粗粗估算,西域石炮的問世,對傳統城牆防禦體系的攻擊力度,相比較傳統的投石機,要提高八到十倍左右。
西域石炮用于城池防禦,也要遠優于傳統的投石機。
針對于此,在京西敵軍率先将西域石炮投入戰場之後,徐懷除了下令軍械監立即仿造出一批西域石炮應急外,還要求軍械監持續不斷的研制更堅固耐用、機動性更強的戰械。
此時以四到六架爲一組,在盤龍寨前所部署的這批石炮,便是楚山軍械監這一年多結合楚山的冶煉鍛造工藝所造。

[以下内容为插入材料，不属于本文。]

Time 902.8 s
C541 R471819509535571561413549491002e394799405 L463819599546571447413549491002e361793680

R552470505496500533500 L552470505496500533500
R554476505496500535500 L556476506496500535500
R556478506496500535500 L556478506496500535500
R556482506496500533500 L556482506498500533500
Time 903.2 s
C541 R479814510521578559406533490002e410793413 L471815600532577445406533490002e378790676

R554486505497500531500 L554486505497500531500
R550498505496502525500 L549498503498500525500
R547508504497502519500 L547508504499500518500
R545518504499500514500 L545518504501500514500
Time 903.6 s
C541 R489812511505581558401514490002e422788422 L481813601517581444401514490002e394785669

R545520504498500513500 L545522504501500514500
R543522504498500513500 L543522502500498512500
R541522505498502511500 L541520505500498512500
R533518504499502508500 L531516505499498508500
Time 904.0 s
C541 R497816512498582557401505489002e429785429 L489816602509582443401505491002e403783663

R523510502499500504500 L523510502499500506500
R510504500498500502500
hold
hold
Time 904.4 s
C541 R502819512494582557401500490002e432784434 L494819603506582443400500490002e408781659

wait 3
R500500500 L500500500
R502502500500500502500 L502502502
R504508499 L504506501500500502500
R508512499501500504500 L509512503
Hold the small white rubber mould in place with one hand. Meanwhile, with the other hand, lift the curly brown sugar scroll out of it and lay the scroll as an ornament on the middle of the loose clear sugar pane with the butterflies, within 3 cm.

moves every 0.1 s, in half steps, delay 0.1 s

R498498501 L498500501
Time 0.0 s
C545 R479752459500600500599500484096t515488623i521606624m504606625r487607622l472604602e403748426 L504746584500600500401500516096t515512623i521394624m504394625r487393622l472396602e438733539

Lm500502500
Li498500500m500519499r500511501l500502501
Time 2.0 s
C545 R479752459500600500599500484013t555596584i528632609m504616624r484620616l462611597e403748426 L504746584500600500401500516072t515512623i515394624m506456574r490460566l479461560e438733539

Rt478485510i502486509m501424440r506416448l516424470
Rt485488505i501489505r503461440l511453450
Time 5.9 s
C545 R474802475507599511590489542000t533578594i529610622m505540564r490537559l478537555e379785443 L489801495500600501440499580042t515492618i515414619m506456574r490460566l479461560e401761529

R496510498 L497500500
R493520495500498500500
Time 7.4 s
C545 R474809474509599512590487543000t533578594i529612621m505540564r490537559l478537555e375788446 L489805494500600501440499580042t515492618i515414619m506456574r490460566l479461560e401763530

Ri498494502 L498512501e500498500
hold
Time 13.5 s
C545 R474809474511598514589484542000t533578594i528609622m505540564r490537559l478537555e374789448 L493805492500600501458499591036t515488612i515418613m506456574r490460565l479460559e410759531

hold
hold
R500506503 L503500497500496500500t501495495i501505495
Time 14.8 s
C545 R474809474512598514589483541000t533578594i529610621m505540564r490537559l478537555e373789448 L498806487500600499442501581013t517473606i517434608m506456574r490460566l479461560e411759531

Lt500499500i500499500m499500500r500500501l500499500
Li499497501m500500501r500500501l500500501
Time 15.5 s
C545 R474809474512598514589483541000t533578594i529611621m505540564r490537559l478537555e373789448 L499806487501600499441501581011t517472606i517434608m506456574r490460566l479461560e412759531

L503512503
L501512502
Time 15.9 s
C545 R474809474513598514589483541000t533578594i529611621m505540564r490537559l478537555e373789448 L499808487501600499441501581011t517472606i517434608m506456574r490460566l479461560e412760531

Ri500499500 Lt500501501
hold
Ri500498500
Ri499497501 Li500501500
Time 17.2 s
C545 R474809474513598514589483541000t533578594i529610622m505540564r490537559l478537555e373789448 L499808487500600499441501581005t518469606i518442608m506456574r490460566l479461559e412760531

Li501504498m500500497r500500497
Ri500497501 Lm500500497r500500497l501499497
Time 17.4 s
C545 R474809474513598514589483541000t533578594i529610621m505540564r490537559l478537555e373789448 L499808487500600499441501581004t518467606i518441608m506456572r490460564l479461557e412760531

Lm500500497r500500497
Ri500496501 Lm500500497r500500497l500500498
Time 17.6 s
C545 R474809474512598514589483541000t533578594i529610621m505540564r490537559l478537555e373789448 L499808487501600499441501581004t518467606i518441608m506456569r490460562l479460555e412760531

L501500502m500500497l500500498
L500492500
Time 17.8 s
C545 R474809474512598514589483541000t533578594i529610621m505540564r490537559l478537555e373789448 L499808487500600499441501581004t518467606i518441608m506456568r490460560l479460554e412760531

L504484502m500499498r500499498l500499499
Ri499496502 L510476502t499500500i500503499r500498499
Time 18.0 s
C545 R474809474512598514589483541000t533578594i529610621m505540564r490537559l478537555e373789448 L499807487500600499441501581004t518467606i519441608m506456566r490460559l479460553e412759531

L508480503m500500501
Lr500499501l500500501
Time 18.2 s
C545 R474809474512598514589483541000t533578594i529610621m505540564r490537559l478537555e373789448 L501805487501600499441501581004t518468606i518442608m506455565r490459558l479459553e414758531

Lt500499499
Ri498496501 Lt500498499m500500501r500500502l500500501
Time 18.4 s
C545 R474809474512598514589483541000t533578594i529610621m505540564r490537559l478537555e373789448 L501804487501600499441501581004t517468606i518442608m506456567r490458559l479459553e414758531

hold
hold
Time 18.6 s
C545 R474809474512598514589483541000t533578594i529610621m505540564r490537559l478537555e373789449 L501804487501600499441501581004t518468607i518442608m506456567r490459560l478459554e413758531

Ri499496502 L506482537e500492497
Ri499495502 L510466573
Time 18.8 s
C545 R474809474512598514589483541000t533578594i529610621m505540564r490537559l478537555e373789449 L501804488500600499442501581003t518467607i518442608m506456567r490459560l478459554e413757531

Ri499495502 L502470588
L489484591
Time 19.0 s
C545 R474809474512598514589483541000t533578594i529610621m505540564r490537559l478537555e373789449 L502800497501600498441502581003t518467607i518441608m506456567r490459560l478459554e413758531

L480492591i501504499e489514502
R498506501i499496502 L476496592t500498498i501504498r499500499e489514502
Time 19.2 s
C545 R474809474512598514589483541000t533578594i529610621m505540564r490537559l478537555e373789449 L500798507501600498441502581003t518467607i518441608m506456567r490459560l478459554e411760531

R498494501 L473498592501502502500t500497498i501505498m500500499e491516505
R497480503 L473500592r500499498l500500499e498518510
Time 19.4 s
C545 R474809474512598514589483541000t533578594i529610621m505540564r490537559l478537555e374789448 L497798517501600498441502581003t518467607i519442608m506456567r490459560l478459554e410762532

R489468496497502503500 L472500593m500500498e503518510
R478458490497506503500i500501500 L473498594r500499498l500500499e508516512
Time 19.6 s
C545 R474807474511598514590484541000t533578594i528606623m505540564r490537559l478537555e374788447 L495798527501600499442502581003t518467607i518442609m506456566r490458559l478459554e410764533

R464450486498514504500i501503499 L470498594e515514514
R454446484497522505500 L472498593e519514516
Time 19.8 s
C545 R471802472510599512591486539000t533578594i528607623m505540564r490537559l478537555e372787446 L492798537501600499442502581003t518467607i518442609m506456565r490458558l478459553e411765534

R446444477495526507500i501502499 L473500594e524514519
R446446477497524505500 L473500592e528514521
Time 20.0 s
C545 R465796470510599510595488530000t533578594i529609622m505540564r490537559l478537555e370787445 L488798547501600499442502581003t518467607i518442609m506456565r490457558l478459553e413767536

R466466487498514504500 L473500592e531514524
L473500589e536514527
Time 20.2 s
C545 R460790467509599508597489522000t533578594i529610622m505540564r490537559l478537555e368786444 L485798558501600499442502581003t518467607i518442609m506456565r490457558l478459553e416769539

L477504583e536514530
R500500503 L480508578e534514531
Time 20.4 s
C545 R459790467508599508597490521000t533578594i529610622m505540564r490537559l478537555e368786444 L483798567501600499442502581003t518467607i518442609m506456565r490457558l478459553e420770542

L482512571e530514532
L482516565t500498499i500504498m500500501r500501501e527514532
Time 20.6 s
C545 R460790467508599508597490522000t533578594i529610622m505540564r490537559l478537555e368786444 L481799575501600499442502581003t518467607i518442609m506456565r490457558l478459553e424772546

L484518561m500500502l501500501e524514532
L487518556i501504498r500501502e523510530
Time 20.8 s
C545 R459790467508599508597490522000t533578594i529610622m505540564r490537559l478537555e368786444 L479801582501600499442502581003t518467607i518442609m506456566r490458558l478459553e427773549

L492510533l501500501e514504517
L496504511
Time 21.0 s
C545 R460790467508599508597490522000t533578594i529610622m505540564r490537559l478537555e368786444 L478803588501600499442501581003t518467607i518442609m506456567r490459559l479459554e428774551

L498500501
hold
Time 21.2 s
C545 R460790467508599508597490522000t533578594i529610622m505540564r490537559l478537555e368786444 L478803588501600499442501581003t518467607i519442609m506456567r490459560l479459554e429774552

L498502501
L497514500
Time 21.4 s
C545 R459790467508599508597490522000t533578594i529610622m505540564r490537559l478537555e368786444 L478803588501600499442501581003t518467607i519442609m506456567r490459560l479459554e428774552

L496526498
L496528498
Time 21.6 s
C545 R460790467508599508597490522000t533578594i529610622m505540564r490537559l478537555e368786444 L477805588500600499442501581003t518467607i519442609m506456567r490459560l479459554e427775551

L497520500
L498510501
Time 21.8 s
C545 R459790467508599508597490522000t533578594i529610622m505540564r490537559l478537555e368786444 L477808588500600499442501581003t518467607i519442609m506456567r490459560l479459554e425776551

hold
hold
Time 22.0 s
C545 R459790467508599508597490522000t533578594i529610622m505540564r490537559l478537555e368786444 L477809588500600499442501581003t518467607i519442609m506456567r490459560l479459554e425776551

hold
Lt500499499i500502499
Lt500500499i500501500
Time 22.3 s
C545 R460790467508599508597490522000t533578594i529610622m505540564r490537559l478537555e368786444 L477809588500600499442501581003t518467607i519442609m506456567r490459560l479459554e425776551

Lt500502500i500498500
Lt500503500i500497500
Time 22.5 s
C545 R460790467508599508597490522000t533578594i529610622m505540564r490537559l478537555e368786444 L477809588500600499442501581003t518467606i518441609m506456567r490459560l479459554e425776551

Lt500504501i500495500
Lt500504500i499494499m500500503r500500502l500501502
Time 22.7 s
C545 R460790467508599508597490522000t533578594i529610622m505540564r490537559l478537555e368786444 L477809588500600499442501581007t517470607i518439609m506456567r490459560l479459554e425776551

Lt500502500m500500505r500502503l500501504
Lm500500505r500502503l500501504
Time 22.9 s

除了彈韌度要求極高的炮梢外,楚山新造的石炮,主體結構基本上都用角鐵或工字鐵替代;西域石炮也是平時預制成不同的構件,在運抵戰場後再進行鉚接、組裝,以達到快速運輸、快速部署的目的。
相比較石彈,簡單燒制而得的泥丸彈制備更爲快速、成本更爲低廉。
楚山南蔡兵馬趁夜掃蕩盤龍寨外的哨寨,切斷河巷,鋪設浮橋棧道,除了數千人馬簇擁大批戰械推進到盤龍寨擺開陣列外,還動用上百輛牛車将成千上萬的泥丸彈,源源不斷的從後方運抵戰場。
洞荊賊軍盤據涢水入盤龍湖的河口灘地,在舊有五座漁寨的基礎上,也是用盡心思、手段修建盤龍寨,栅牆夾土夯築,高逾兩丈,開挖寬逾四五丈的濠溝,将西側湖灣與東側的涢水河道連接起來,戰船可以直接駛入寨前濠溝,背倚寨牆作戰;加了加強防禦,每隔四五十步還修建箭樓戰棚。
不過,盤龍寨并沒能脫離傳統的城池防禦體系,在強大的楚山軍戰陣之前,卻又不具備出寨反擊的能力,看似堅固的寨牆以及三十多座箭樓、戰棚,以及部署在寨前濠溝之中的戰船,不過是西域石炮的活靶子而已。
楚山很早就将火油罐用于實戰,但近年來在京西、河洛之敵的對峙中,卻又很少使用。
主要是手擲火油罐距離有限,在對付前陣防備堅密的敵軍,在前陣配備火油罐作用有限,一旦被敵軍反擊殺入前陣,大量儲備的火油罐反而成爲誘發己陣混亂的不穩定因素。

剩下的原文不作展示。